Donald Trump threatens Canada tariff
One key catalyst for the USD/CAD exchange rate will be a threat by Donald Trump to punish Canada with a 100% tariff on all its exports to the US, including on goods covered by the USMCA deal he negotiated.
Trump is angry that Canada reached a trade deal with China that lowers tariffs on Chinese electric vehicles to 6%. In exchange, China removed canola tariffs it had put in place a few years ago.
Most importantly, he is disappointed with a speech Mark Carney delivered at the World Economic Forum (WEF) in Switzerland last week. Carney criticized the ongoing power games by the largest economies in the world and asked middle countries to team and respond to these measures.
The statement was mostly targeted towards Trump, who had threatened to take Greenland, a semi-autonomous island with ties to Denmark.

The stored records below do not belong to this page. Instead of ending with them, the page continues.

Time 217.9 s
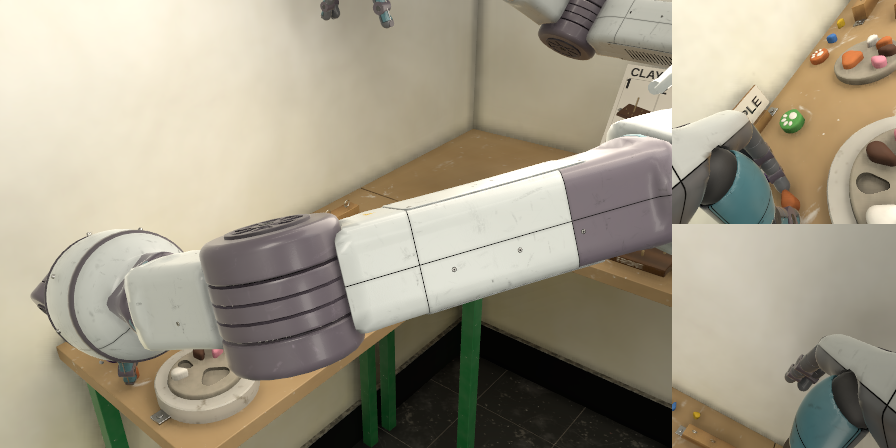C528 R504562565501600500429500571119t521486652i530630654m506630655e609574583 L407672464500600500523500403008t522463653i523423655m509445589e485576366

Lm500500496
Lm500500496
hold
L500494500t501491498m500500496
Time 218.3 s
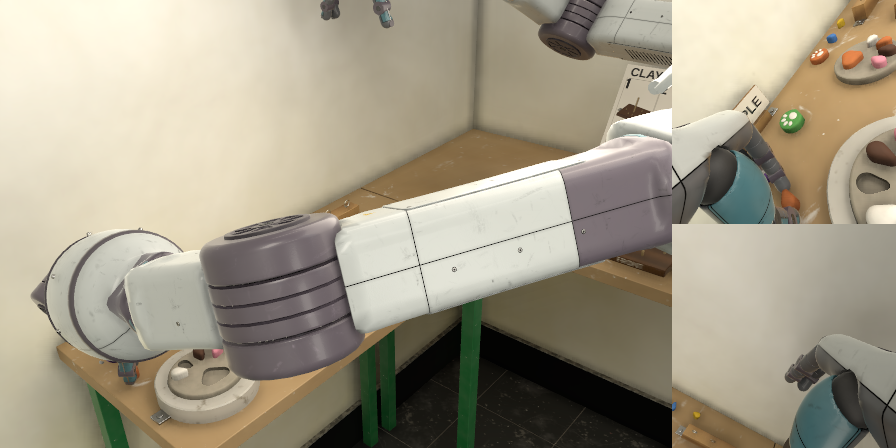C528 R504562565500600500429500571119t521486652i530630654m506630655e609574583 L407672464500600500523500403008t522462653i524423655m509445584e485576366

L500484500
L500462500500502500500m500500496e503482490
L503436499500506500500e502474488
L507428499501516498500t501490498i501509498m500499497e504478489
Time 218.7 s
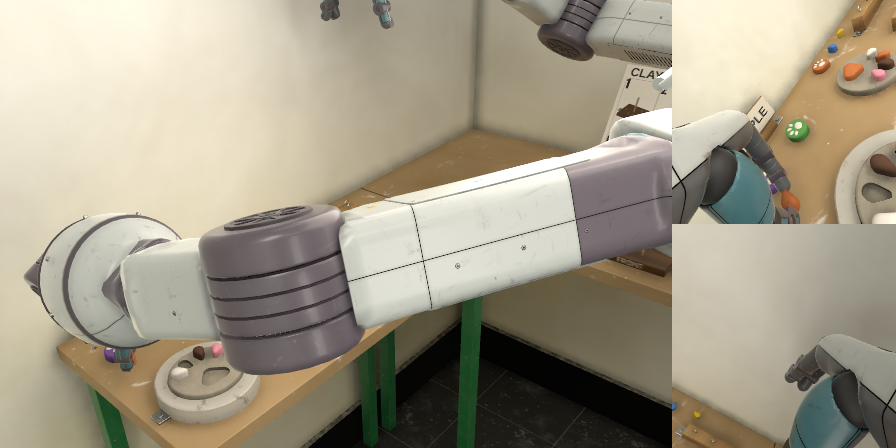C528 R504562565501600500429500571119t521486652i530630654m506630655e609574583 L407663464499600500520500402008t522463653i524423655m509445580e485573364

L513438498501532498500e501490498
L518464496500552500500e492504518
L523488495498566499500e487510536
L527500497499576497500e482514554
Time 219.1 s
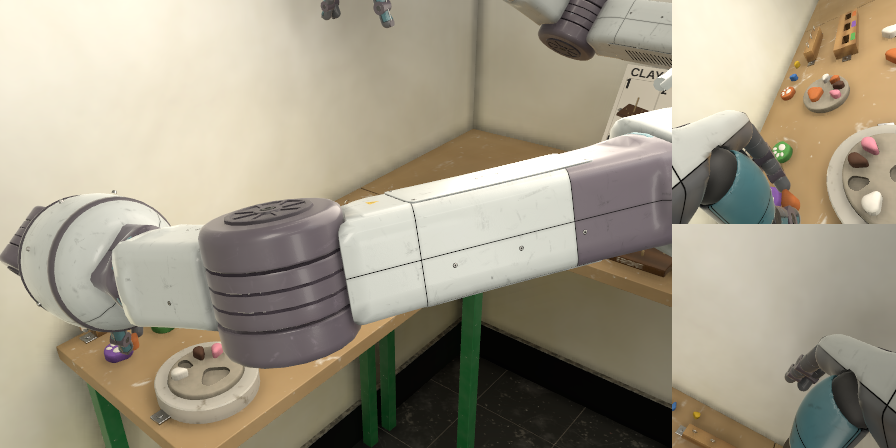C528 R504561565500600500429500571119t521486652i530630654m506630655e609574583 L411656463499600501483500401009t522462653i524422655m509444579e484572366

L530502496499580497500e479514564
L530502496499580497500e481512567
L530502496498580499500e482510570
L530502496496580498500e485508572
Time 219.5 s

A 100% tariff on goods from Canada would be a big deal because of the vast amount of goods that flow to the United States from Canada. Also, Canada is the biggest US trade partner, buying goods worth billions of dollars a year.
Still, Trump is known for TACO, a phrase that means Trump Always Chickens Out, as he did on the Greenland issue last week. After threatening to take over the island, he reached a deal that brought no major changes to the existing agreement.

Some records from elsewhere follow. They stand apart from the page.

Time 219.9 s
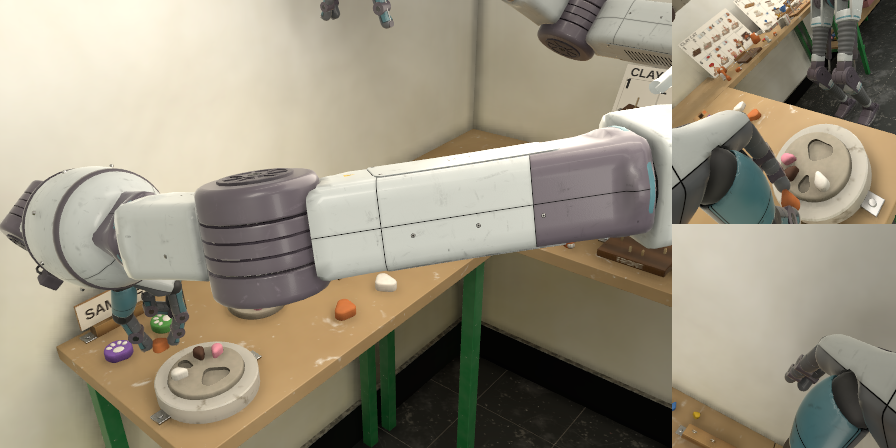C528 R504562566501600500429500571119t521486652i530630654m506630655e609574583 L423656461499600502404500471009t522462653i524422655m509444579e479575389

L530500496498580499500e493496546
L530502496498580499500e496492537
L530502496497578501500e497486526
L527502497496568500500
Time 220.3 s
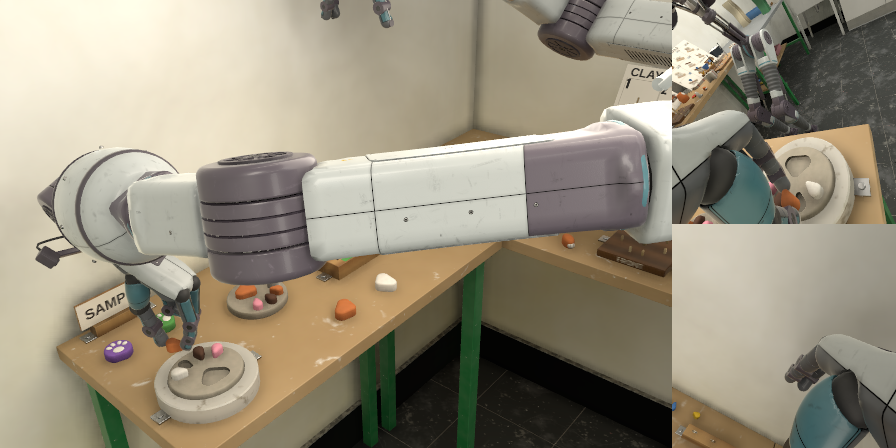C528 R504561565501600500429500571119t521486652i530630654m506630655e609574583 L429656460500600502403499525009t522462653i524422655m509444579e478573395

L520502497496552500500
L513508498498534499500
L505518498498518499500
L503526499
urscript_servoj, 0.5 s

Bank of Canada interest rate decision
The next major catalyst for the USD/CAD exchange rate is the upcoming Bank of Canada interest rate decision that will come out on Thursday.
Economists believe that the bank will decide to leave interest rates unchanged at 2.25% to give policymakers a chance to digest more macro data.

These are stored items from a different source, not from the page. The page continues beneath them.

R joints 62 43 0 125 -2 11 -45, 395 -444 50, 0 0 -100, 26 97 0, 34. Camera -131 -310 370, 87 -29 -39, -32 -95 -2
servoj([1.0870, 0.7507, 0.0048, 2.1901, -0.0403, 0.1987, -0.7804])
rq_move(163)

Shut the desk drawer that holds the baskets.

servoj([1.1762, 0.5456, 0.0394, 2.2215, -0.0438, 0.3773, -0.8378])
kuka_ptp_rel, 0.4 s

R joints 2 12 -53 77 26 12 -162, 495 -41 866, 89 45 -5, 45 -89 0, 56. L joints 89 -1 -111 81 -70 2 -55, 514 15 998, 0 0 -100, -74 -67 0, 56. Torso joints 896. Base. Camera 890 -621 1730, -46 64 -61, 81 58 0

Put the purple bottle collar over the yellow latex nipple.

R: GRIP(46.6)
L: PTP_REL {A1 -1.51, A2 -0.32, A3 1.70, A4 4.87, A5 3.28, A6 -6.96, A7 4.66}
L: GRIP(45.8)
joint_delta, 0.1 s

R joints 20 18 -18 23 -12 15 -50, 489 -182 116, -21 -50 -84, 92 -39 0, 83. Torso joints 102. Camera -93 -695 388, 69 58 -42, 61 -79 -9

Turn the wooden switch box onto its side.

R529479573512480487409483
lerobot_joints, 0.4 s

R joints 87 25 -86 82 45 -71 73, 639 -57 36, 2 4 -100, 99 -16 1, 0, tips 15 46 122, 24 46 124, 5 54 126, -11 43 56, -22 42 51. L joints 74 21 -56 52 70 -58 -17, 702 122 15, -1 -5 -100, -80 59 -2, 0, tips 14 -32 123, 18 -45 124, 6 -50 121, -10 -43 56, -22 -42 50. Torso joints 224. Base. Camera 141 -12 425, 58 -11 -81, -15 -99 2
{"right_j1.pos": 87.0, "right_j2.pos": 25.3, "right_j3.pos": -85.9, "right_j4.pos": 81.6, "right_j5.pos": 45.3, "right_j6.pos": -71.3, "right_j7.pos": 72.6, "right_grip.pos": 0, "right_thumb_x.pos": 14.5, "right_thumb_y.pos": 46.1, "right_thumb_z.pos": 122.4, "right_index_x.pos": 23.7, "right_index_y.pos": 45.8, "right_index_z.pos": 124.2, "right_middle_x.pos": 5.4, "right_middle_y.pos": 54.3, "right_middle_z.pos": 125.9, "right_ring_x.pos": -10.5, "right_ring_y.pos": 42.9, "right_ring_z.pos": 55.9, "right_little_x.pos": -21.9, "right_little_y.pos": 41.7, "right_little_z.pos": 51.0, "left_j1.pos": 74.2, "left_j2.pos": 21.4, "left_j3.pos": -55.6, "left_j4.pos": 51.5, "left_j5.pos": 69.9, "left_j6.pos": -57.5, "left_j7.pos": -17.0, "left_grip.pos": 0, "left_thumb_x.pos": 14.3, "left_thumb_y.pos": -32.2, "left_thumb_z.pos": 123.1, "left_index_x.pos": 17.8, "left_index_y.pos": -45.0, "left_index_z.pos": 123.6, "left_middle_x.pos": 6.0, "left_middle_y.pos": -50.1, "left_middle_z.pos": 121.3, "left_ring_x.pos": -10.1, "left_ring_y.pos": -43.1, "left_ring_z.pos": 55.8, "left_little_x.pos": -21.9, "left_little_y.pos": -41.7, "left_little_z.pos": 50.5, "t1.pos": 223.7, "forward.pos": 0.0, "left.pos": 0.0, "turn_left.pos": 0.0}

Recent numbers have sent mixed messages about the Canadian economy. For example, the country’s labor market slowed substantially in December after growing in the previous three consecutive months. At the same time, a report released last week showed that Canada’s inflation rose more than expected in December.
Most analysts believe that the bank will then leave interest rates unchanged at the current level for the rest of the year. In a statement to Reuters, an analyst said:
“At this point, the BoC is ready to take a fairly long wait-and-see stance. If there’s a risk of a move, it’s more likely to be a cut than a hike this year.”
Federal Reserve interest rate decision
The other major catalyst for the pair will be the upcoming Federal Reserve interest rate decision, which will come out on Wednesday.
Like the BoC, analysts believe that the Federal Reserve will leave interest rates unchanged between 3.50% and 3.75% in this meeting.
The US has released encouraging macro data recently. A report released last week showed that the US GDP expanded by 4.4% in the third quarter, better than the median estimate of 4.3%.
Another report showed that the labor market has started to improve in the past few months, while inflation has been a bit constrained.
USD/CAD Technical Analysis
USD/CAD chart | Source: TradingView
The daily timeframe chart shows that the USD/CAD exchange rate has been in a strong downward trend in the past few days, moving from a high 1.3925 on January 16 to the current 1.3700.
The pair has dropped below the 50-day and 100-day Exponential Moving Averages (EMA), a sign that bears are in control.
Also, the Relative Strength Index (RSI) and the Percentage Price Oscillator (PPO) have all pointed downwards.
Therefore, the most likely USD/CAD forecast is bearish, with the next key target being at 1.3640.